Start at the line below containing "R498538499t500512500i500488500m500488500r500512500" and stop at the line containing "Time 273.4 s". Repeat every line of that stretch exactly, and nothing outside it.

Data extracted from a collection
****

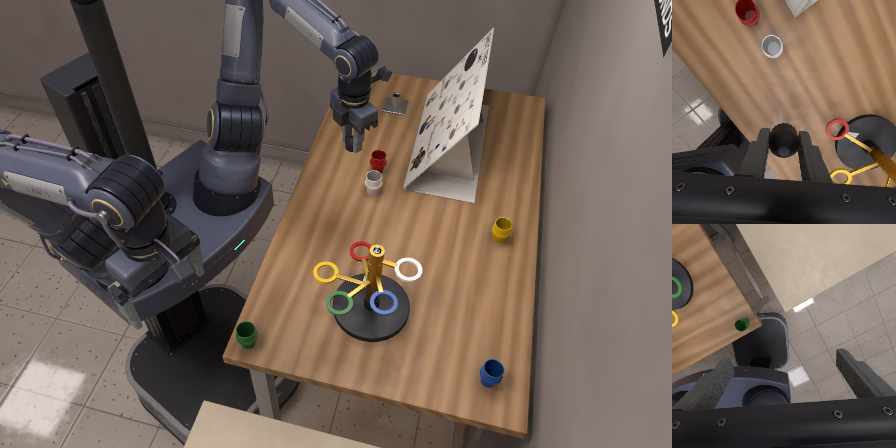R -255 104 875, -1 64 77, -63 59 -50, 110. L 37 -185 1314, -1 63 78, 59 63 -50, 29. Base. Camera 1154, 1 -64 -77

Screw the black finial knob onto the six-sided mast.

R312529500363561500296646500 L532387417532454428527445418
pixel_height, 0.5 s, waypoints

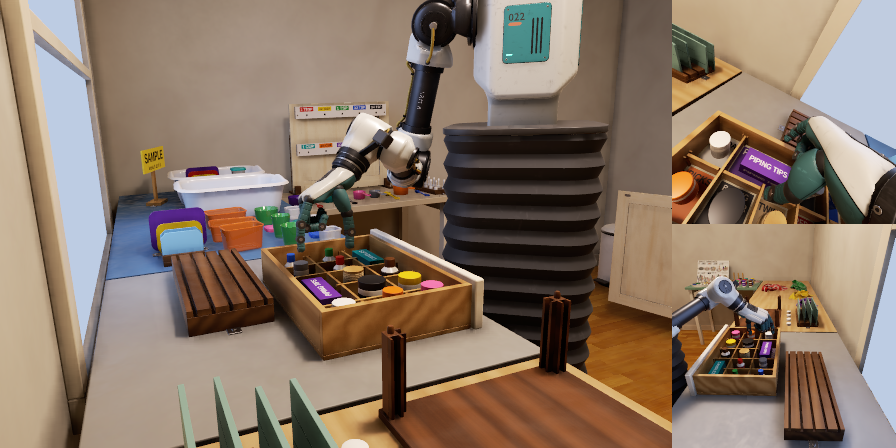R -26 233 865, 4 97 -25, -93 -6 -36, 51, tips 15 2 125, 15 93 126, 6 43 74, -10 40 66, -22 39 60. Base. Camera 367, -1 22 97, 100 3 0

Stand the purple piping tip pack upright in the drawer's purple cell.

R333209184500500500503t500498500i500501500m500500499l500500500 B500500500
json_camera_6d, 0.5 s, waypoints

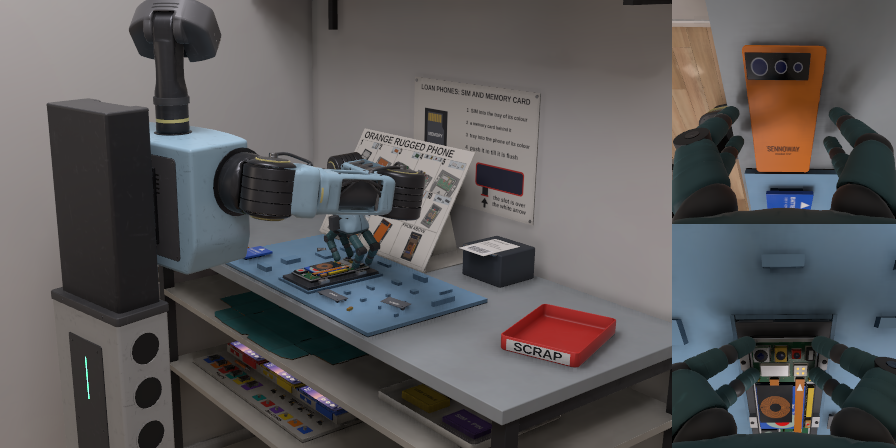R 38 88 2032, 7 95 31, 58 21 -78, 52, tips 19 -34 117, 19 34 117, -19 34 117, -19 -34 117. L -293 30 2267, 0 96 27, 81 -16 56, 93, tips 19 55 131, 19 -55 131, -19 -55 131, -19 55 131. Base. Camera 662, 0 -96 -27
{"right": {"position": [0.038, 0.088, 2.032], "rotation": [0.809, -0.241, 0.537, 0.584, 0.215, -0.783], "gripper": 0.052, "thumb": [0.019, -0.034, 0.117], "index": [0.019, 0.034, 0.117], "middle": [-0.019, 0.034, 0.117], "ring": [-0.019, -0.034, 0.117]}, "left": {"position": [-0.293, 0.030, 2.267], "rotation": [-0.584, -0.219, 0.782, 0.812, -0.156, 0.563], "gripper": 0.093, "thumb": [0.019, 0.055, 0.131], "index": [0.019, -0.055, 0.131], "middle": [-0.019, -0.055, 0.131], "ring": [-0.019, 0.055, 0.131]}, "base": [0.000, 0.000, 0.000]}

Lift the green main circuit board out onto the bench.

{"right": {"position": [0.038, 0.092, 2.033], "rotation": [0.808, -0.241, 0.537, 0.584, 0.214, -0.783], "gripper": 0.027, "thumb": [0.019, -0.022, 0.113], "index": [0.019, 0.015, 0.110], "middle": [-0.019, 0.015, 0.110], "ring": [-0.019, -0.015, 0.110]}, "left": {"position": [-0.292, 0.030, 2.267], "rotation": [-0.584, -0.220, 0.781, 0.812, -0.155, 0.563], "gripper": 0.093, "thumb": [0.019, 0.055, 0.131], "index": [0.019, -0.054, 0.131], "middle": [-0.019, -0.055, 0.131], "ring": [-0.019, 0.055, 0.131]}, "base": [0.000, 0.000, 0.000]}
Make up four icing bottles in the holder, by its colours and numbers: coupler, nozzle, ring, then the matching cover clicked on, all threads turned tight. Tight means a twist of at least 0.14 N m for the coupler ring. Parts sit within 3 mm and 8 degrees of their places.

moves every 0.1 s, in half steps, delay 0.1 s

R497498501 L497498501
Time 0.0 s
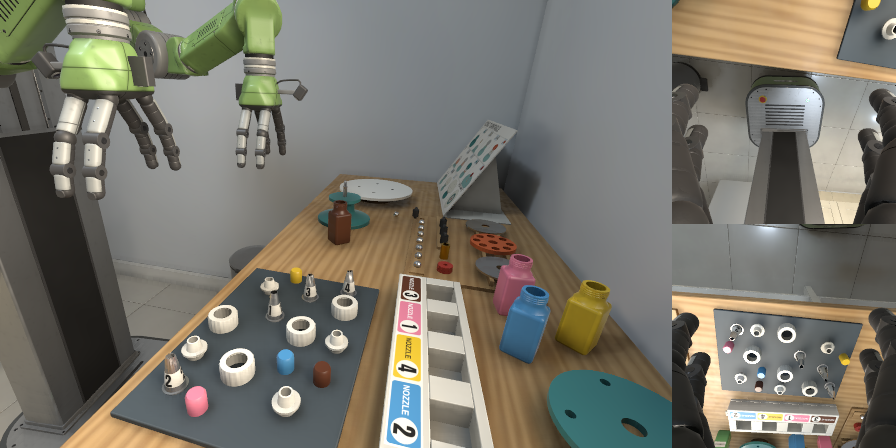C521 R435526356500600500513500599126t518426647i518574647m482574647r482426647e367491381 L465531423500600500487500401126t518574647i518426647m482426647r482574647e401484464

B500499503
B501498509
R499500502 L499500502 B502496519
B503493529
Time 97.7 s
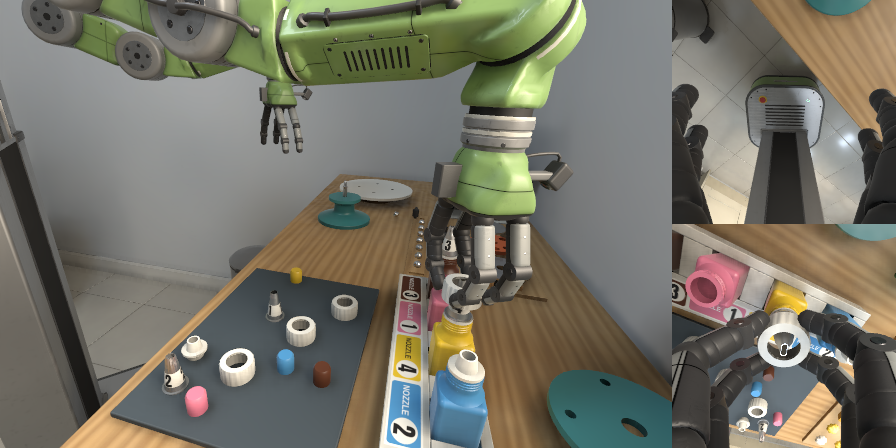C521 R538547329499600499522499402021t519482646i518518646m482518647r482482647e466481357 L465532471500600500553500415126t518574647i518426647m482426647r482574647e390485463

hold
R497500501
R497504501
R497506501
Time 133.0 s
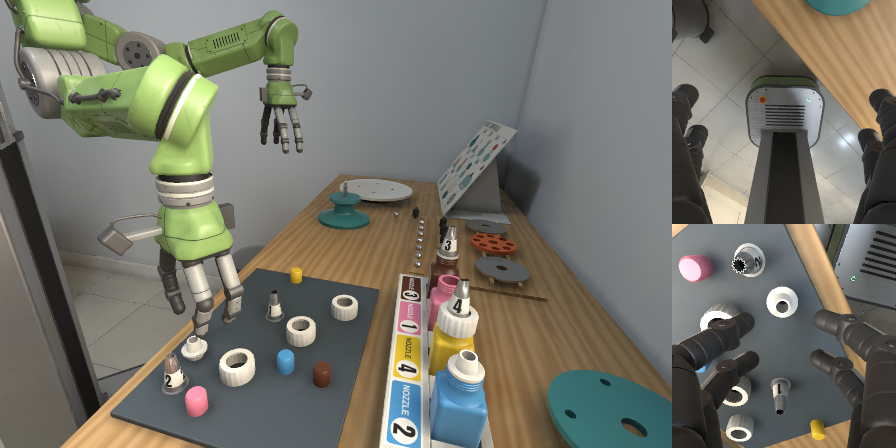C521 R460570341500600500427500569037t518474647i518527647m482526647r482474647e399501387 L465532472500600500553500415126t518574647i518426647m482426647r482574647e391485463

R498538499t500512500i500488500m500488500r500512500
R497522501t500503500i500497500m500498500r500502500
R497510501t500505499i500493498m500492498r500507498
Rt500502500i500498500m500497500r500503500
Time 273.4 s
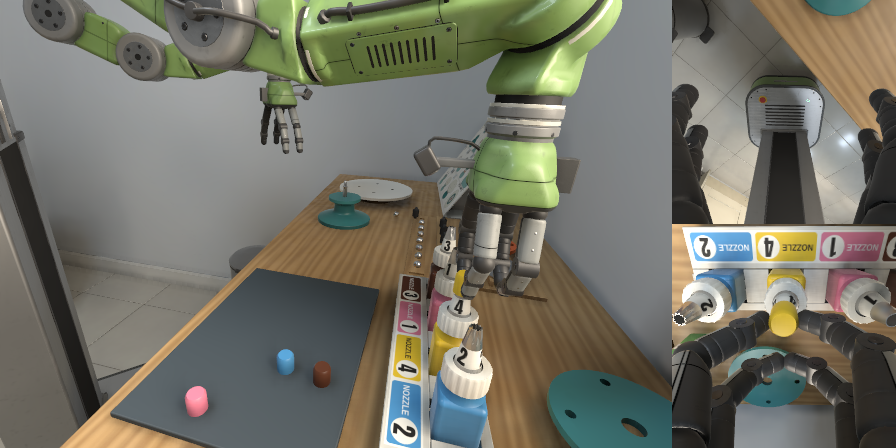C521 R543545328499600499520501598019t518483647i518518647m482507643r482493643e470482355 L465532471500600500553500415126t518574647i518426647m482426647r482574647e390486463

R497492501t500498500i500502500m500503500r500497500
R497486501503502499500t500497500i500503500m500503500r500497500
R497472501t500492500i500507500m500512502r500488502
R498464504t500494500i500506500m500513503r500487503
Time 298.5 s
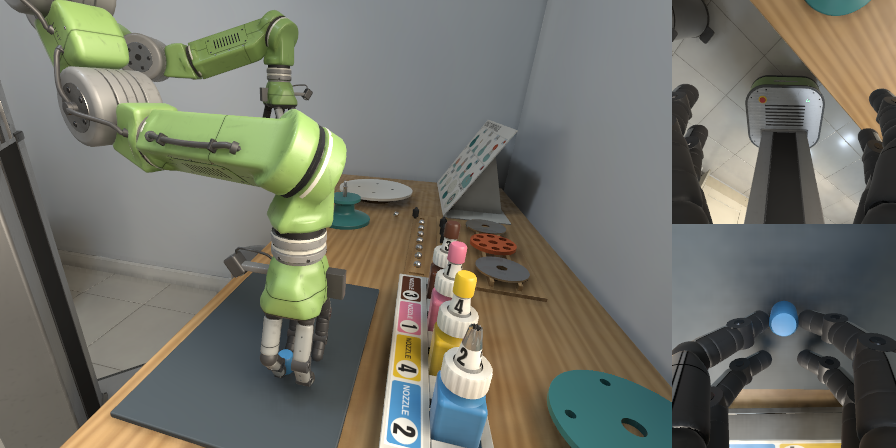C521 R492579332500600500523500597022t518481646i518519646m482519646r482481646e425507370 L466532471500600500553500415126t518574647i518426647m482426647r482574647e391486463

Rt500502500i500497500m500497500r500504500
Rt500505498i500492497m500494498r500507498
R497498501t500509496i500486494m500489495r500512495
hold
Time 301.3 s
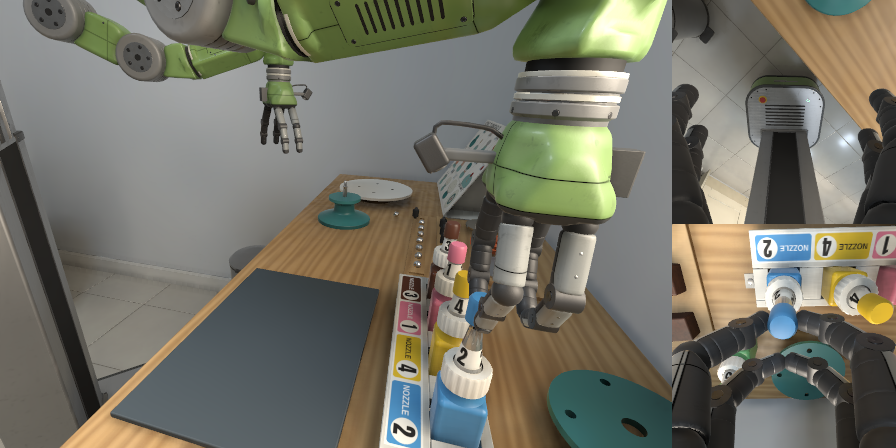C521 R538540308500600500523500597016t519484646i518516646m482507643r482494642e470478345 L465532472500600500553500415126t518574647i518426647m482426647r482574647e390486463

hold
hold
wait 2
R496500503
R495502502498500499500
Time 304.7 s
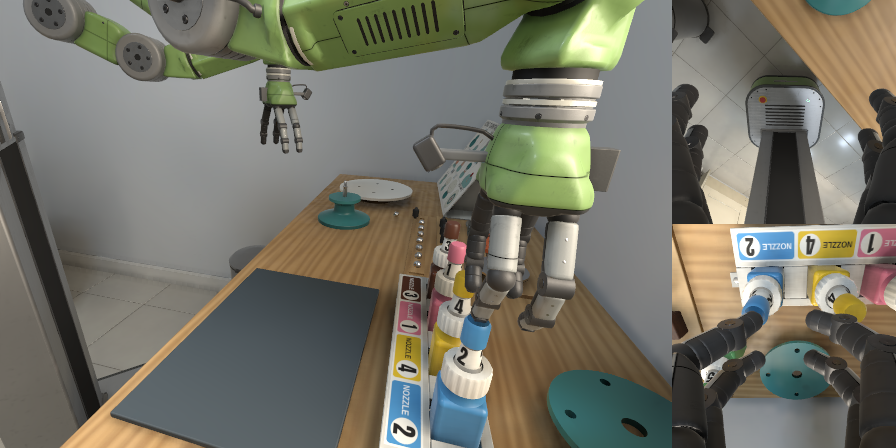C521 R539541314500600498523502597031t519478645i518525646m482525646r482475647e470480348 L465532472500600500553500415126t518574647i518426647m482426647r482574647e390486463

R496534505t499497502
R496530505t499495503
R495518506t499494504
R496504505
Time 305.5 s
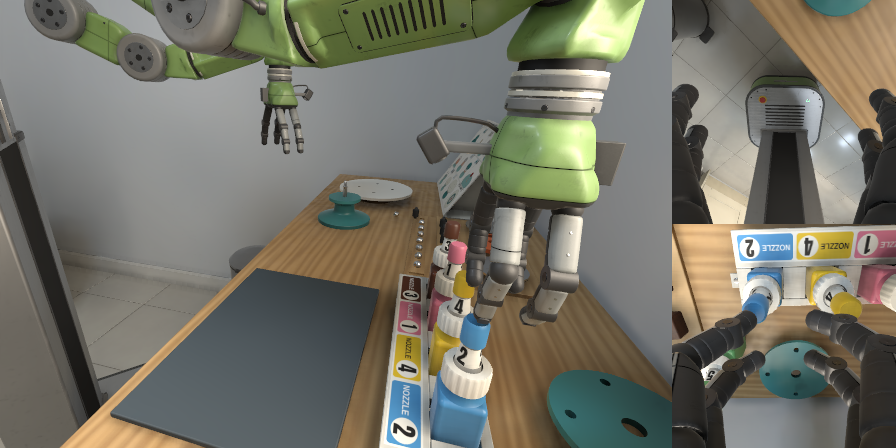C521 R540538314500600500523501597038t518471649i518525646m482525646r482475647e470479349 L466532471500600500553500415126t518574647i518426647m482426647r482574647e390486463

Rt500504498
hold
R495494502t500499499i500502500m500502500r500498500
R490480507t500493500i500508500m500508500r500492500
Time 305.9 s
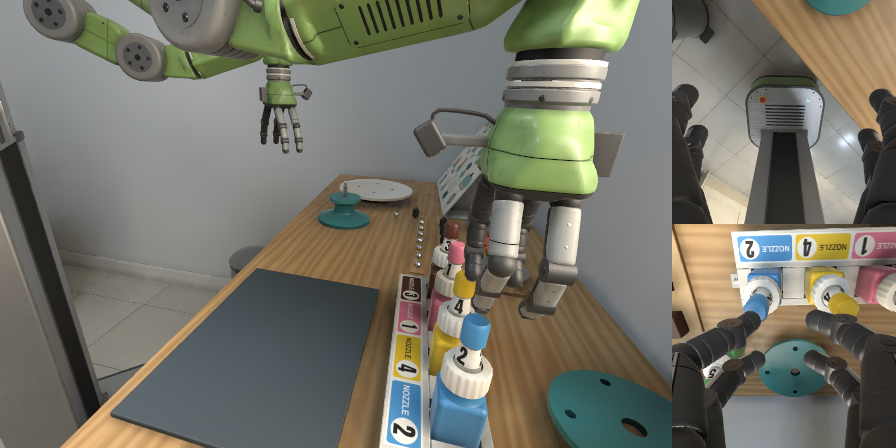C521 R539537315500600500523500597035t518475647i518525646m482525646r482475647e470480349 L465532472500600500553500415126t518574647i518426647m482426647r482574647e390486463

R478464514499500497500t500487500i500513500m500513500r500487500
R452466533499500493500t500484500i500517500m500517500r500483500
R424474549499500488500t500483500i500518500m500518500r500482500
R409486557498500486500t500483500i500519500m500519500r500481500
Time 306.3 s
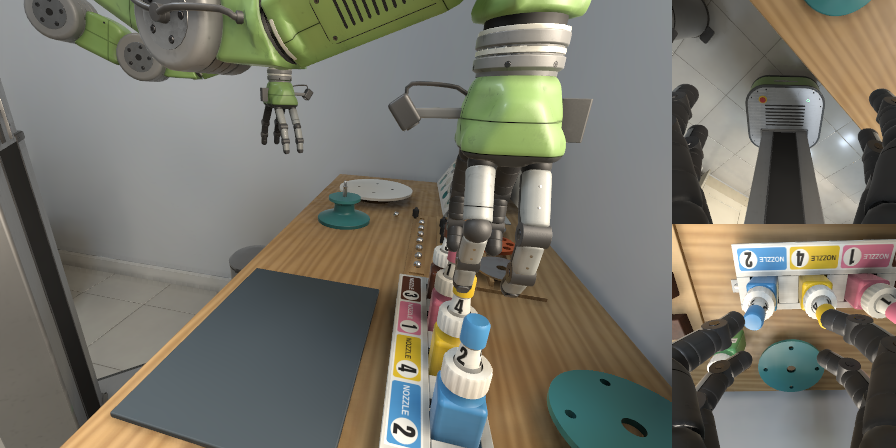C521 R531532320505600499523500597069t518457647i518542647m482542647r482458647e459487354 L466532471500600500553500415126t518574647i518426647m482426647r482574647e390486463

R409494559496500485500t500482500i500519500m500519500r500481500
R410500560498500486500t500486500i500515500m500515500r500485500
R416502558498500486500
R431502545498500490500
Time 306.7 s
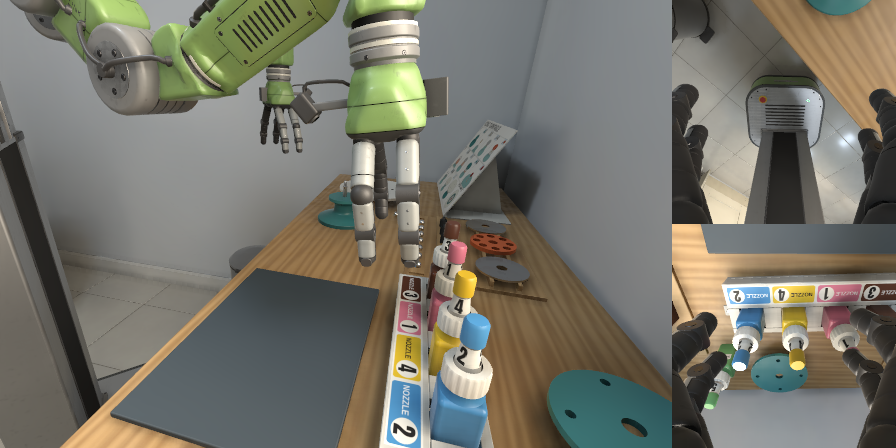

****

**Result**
R498538499t500512500i500488500m500488500r500512500
R497522501t500503500i500497500m500498500r500502500
R497510501t500505499i500493498m500492498r500507498
Rt500502500i500498500m500497500r500503500
Time 273.4 s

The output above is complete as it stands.